Pancreatic ductal adenocarcinoma (PDAC) is the most common primary pancreatic neoplasm (Figure 1) and remains one of the most lethal malignancies, with survival strongly dependent on early detection and appropriate treatment strategies. Imaging plays a central role across all stages of patient management, from diagnosis and staging to the assessment of response to neoadjuvant therapy and post‑surgical surveillance.

Figure 1
Approximately 65% of pancreatic adenocarcinomas are located within the head, 15% in the body and 10% in the tail. The remaining 10% are multifocal or diffuse. Tumors of the head often manifest earlier due to obstructive jaundice (with the characteristic “double duct sign”, as illustrated in our example). In contrast, tumors of the body and tail tend to be diagnosed at later stages and they are associated with a worse prognosis.
Contrast‑enhanced computed tomography (CT) is the principal imaging modality due to its high sensitivity for tumor detection and vascular assessment (Figure 2), while magnetic resonance imaging (MRI) is particularly useful for hepatic staging and problem‑solving in equivocal cases. Endoscopic ultrasound (EUS) complements cross‑sectional imaging by providing histological sampling with high diagnostic sensitivity.

Figure 2
Vascular assessment to define resectability status at diagnosis.
For disease staging, imaging is essential to define tumor resectability, usually classified as resectable, borderline resectable, locally advanced, or metastatic, according to vascular involvement, adjacent organ invasion, and distant spread. However, conventional imaging remains limited for lymph node assessment. In addition, an exclusive focus on anatomic criteria may overlook biological factors that are increasingly recognized as key for prognosis and treatment planning. In this setting, structured reporting has been recommended to provide standardized communication and support multidisciplinary management.

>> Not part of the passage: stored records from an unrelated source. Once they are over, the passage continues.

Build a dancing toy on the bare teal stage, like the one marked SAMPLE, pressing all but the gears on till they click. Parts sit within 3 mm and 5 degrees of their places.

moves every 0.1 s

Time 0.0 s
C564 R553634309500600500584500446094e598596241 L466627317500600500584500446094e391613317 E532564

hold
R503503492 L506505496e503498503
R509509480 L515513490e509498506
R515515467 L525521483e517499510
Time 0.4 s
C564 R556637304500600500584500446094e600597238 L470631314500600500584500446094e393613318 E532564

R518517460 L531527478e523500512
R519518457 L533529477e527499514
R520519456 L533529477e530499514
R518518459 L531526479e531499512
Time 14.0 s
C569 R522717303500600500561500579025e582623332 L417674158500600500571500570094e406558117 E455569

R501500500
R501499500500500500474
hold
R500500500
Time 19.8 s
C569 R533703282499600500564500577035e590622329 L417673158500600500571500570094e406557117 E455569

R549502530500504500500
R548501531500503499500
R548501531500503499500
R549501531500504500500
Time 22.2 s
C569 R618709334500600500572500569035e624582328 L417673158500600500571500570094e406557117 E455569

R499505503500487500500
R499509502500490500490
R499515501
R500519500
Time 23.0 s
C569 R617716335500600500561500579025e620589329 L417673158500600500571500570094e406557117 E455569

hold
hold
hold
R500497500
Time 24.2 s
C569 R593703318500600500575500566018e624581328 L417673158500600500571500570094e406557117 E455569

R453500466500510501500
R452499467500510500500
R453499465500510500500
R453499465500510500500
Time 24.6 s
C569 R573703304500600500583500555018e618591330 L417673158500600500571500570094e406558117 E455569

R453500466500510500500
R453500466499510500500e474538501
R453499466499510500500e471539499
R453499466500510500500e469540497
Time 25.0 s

Evaluating treatment response after neoadjuvant therapy remains a major challenge. Tumor size alone is not a reliable marker due to persistent fibrotic stroma and the impossibility for differentiating post‑treatment fibrosis from viable tumor tissue, making biochemical markers and stability of disease on imaging the main indicators for resectability. Advanced modalities, including diffusion‑weighted MRI, positron emission tomography (PET), and emerging molecular imaging techniques, show promising results but require further validation.
Following surgical resection, surveillance strategies are still debated, although regular imaging and tumor marker follow‑up appear to improve early recurrence detection and patient outcomes.
In conclusion, imaging is crucial in the management of PDAC; however, important limitations persist in staging, assessing treatment response, and establishing standardized follow‑up protocols. Future integration of advanced imaging techniques and artificial intelligence may enhance diagnostic accuracy, guide personalized treatment decisions, and ultimately improve patient survival.
Competing Interests
The authors have no competing interests to declare.